«Le livre de Judith»: profession: espionne

Mylène Gilbert-Dumas nous fait valser entre les époques, passant allègrement du roman contemporain jusqu’aux morceaux d’une histoire dont on ne finira jamais de découvrir de tragiques épisodes cachés.
Photo: Mathieu Rivard Mylène Gilbert-Dumas nous fait valser entre les époques, passant allègrement du roman contemporain jusqu’aux morceaux d’une histoire dont on ne finira jamais de découvrir de tragiques épisodes cachés.

Les tout premiers chapitres de ce roman d’espionnage sont de prime abord un peu déroutants, chacun y présentant un personnage apparemment sans rapport avec les autres. Puis, petit à petit, Mylène Gilbert-Dumas nous fait valser entre les époques, passant allègrement du roman contemporain jusqu’aux morceaux d’une histoire dont on ne finira jamais de découvrir de tragiques épisodes cachés. Valser aussi entre le destin de quelques héroïnes qui n’aura de lien que la soif de justice et le combat de la cruauté nazie.

1939. La guerre. Cécile Maltais, toute chercheuse de fossiles qu’elle soit dans les badlands albertaines, est pourvue d’une excellente mémoire et d’un bon sens de l’observation, férue d’aventure, de plein air et de chasse depuis son tout jeune âge. Ces qualités inciteront son ancien professeur, le colonel Thomas Clark, à l’enrôler dans une série de missions ultra-secrètes. Au terme d’un entraînement intensif dans une école militaire, la Special Training School 103, la nouvelle recrue fera impression.

Sous le nom de code « Judith », Cécile travaillera à la solde des services secrets britanniques.

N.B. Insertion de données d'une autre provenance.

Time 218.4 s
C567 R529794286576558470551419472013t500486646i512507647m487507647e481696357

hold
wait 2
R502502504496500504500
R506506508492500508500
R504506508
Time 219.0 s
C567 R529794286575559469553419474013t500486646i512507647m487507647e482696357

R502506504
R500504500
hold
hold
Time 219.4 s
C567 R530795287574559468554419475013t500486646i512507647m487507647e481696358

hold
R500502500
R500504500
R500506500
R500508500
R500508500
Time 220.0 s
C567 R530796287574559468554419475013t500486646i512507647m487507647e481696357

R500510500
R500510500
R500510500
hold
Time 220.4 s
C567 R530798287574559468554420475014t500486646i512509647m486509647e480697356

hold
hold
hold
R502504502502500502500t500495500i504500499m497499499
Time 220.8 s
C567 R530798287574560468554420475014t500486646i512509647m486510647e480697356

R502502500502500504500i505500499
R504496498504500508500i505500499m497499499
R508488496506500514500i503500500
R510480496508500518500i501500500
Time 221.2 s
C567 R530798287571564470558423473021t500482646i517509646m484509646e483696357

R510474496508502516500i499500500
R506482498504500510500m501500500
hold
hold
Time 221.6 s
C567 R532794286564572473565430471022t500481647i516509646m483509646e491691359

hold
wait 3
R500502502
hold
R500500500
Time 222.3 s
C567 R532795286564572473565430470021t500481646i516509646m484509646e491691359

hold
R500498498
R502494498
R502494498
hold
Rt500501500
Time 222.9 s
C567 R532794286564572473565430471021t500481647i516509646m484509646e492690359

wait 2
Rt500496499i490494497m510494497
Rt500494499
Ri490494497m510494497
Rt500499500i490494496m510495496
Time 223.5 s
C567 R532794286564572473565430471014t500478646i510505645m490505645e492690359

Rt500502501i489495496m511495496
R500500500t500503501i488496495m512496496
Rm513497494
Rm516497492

S’ensuivra une véritable cavalcade qui mettra à l’épreuve ses habiletés et exigera un implacable sang-froid. C’est la guerre…

Cécile-Judith se révélera une excellente espionne grâce à sa connaissance des explosifs, des armes à feu, du sabotage et du combat à mains nues, mais aussi grâce à sa maîtrise de l’encodage et du décodage de messages. Le roman est farci de ses prouesses.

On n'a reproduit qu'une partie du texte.